A tiny group dominates Australian politics and Labor leader Kevin Rudd recently met them. He knows very well that the key to Labor's electoral success later this year is an accommodation with the Australian oligarchy.
This was what Labor under Bob Hawke achieved in the early 1980s: a clear policy understanding with a significant section of the dominant corporations. These days this means media, banks and mining. Without this, Labor will be pilloried in the corporate media, blamed for failures in investment and jobs, and rounded on by well-funded propaganda campaigns. That is why Rudd's new friend, Rod Eddington, introduced him to some mates at the Business Council of Australia (BCA).

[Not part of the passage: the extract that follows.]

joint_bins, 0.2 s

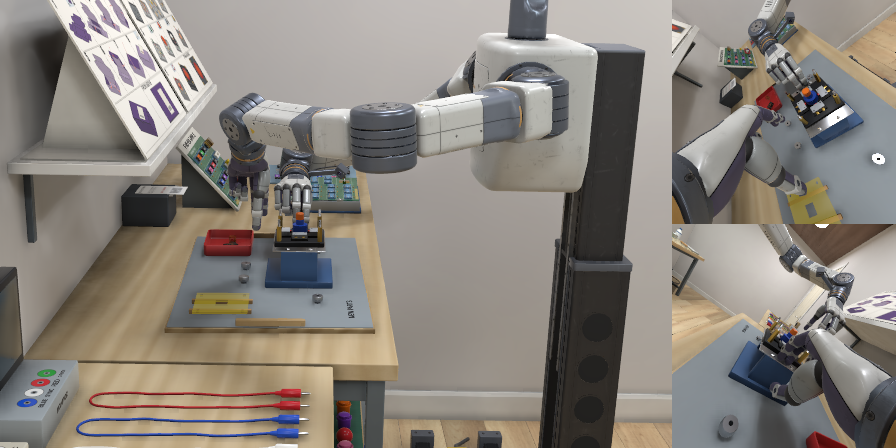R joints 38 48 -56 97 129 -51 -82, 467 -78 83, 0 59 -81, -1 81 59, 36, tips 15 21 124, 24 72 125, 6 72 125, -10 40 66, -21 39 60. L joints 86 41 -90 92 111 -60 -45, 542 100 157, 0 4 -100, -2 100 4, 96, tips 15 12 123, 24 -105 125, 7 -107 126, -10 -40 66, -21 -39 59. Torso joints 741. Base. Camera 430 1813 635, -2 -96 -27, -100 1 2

Public opinion runs a poor second to the corporate imperative. Why else has government after government run the deeply unpopular policies of privatisation, cuts to social security, attacks on job security, regressive taxes and foreign invasions?
What is the Australian oligarchy? Who are these people? The list has recently grown shorter as media concentration and cross-directorship links have increased.
Agenda setters in the corporate media have stifled sensible public debate. News Ltd has relentlessly backed bloody war in the Middle East, PBL has pushed its privatisation agendas as news stories, while Fairfax is dominated by Liberal Party hacks. The public broadcasters have been intimidated and had their boards stacked. Some choice.
Australian banks and mining companies have become tightly cross-linked. This nexus is a peculiarly Australian feature.
Mining dominates Australian exports and banking is now a formal monopoly. The same three companies — JP Morgan Nominees, National Nominees and Westpac Custodian Nominees — are now the top three shareholders of each of ANZ, the NAB and Westpac. Rudd's new business adviser, Eddington, is a board member of both News Ltd and JP Morgan.
A few individuals are now in crucial positions. Michael Chaney, chair of the National Australia Bank board, is also a director of Woodside and BHP-Billiton.
Charles Goode is chair of both Woodside and ANZ. Leon Davis, chair of the Westpac board, is also deputy chair of Rio Tinto. Don Argus, chair of BHP-Billiton, was formerly CEO of the National Australia Bank. A number of other directors sit on both mining and banking boards. Several former corporate media directors sit on the ANZ board. The Howard government has stacked its cronies on the boards of the ABC, SBS and other public authorities.
Though virtually unknown to the public and politically unaccountable, these characters are hardly politically inactive. Goode has organised large donations for the Liberal Party through a foundation. Chaney chairs the deceptively named Centre for Independent Studies (CIS) which, along with other corporate think tanks, is handed a substantial voice by its corporate media comrades.
These are the people (through bodies such as the BCA and the CIS) who campaigned for the GST, for Work Choices, for privatisation and for privatised Aboriginal land rights. These are the people Rudd must please. Their commitment is not so much to the Liberal Party as to policies that benefit the private investment groups they lead.
Labor was pilloried in the 1960s (by the corporate media) for being run by a group of "faceless men" in the union movement. The present reality is that corporate faceless men dominate both major parties.
Rupert Murdoch's Fox News, with its ferocious, neo-fascist propaganda, has become an icon of modern misinformation. It has been a bastion of support for the Bush administration. However, Murdoch's recent support for Hillary Clinton demonstrates that, when it comes to business, there is no essential party loyalty. A similar process might be seen in the Rudd-Eddington connection.
However, this oligarchy backed the principles of Howard's Work Choices law and are not happy with Labor's stated intention to "rip it up". This is a problem for Rudd.
What then are the constraints on Labor? What could it do in government if it regains the confidence of the oligarchy?
It might revise some social programs, adjust some environmental laws, create new corporate subsidies and reshuffle the cronies. It will not be allowed to engage in public investment that competes with private investor opportunities, scare the stock markets, interrupt the private plunder of natural resources or regulate the corporate media.
These limitations indicate a failure of political alternatives and participatory democracy. They are linked to a tightly controlled and undemocratic media, weak public debate and a moribund two-party system.
Minor parties need not face the same pressure, except to the extent that they want respectability in the corporate media. But Labor's task is clear, or, if it were not, Rudd's new friend from News Ltd and JP Morgan will have made it so.